Have you ever looked at a modern skyscraper and wondered if the spot it is standing on will still be a city in five thousand years? Most of our modern urban centers are toddlers compared to the real giants of history. Today’s prompt from Daniel is about the five longest continuously inhabited cities in the world, and it really forces you to think about what "permanent" actually means.
It is a massive question, Corn. And honestly, it is one of the most debated topics in archaeology because the record-keeping ten thousand years ago was, well, non-existent. We are relying on carbon dating, soil strata, and broken pottery to piece together a timeline of who stayed where and for how long. By the way, a quick shout-out to Google Gemini 3 Flash for helping us script this deep dive today.
I like that we are using cutting-edge AI to talk about cities that were old when the Pyramids were just a drawing on a piece of papyrus. But before we get into the list, Herman Poppleberry, we need to be clear about the rules. What counts as "continuously inhabited"? Because if everyone leaves for a hundred years during a plague and then comes back, does the clock reset?

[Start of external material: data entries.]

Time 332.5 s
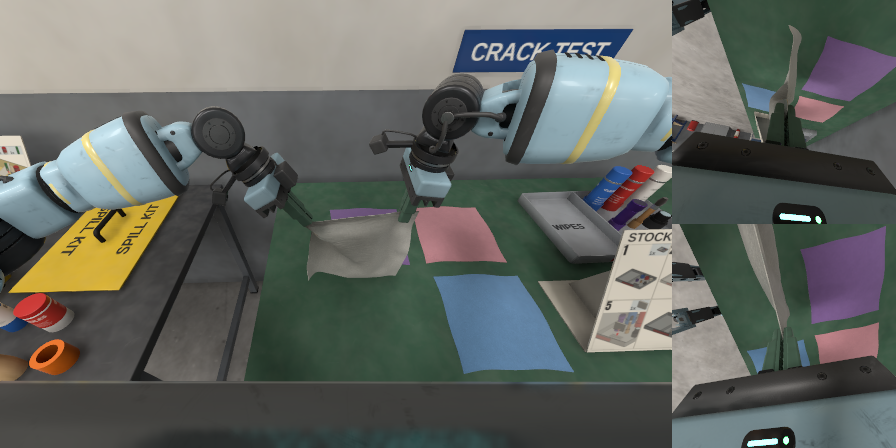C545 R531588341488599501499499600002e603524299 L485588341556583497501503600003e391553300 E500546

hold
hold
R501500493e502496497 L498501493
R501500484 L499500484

That is exactly the point of contention. Most historians define it as a settlement that has never been fully abandoned. There might be a massacre, a fire, or a drought that thins the population out, but as long as there is a heartbeat in the city—as long as someone is still living in those houses or trading in those streets—it counts. It is the difference between a city like Troy, which was destroyed and left as a ruin for centuries, and a city like Damascus, where people have been waking up and going to work every single day for thousands of years.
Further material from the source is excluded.